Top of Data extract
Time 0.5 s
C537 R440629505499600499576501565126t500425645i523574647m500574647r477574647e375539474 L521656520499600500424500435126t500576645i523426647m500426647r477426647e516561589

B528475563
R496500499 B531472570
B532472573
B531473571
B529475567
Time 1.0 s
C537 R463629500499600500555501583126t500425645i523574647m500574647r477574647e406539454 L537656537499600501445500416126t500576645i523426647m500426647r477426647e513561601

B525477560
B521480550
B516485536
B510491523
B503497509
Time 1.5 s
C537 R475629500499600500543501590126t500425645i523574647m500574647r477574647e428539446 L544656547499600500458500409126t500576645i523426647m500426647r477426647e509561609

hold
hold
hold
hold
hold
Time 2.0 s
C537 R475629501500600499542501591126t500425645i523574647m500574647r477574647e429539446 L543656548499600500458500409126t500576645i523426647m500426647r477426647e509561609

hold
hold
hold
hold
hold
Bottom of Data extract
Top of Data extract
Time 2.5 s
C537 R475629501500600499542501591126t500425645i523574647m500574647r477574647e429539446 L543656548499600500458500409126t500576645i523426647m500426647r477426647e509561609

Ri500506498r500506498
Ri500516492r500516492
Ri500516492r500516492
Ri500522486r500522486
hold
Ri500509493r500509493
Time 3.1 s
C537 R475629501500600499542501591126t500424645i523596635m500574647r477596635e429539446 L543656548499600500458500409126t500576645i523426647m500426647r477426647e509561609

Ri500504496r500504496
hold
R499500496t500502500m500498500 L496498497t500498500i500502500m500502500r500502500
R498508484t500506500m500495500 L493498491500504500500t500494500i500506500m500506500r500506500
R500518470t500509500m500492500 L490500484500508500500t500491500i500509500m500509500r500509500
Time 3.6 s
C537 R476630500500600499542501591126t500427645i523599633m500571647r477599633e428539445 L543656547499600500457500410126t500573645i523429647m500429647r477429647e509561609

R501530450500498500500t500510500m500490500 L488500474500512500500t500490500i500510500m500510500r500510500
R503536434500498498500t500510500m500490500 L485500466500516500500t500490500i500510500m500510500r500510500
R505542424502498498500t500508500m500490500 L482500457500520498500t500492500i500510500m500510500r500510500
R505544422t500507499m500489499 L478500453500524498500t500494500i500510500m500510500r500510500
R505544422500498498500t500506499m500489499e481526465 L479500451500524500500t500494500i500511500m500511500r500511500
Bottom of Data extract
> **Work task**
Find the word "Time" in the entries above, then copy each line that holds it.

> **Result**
Time 0.5 s
Time 1.0 s
Time 1.5 s
Time 2.0 s
Time 2.5 s
Time 3.1 s
Time 3.6 s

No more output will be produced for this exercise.